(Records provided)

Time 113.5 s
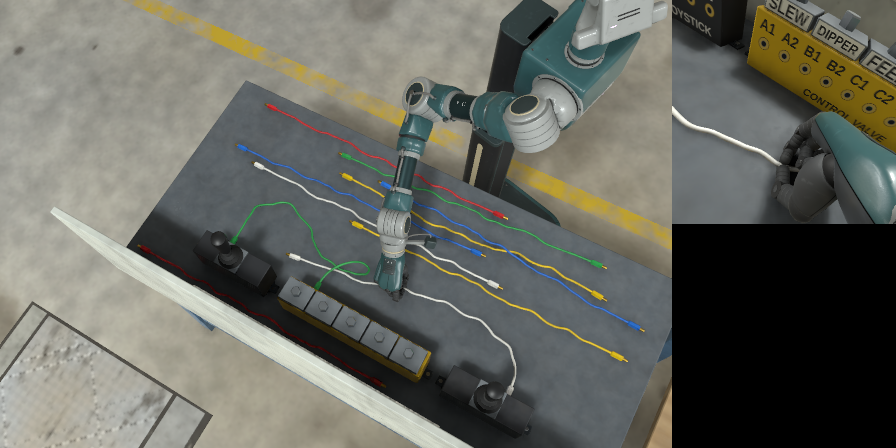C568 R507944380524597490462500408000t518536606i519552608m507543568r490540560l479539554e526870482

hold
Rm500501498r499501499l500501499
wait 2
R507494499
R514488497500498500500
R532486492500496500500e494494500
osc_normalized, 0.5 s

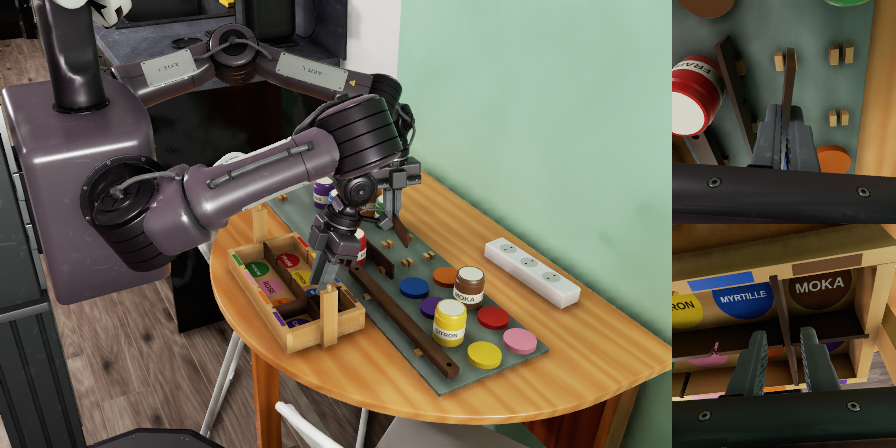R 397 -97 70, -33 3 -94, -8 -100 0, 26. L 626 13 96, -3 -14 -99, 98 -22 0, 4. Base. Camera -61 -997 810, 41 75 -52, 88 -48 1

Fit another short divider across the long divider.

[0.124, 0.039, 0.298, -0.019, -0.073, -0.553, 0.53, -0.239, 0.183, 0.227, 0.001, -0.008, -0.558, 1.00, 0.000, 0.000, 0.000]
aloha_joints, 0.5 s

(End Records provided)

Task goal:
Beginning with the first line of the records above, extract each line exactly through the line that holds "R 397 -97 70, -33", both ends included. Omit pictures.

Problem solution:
Time 113.5 s
C568 R507944380524597490462500408000t518536606i519552608m507543568r490540560l479539554e526870482

hold
Rm500501498r499501499l500501499
wait 2
R507494499
R514488497500498500500
R532486492500496500500e494494500
osc_normalized, 0.5 s

R 397 -97 70, -33 3 -94, -8 -100 0, 26. L 626 13 96, -3 -14 -99, 98 -22 0, 4. Base. Camera -61 -997 810, 41 75 -52, 88 -48 1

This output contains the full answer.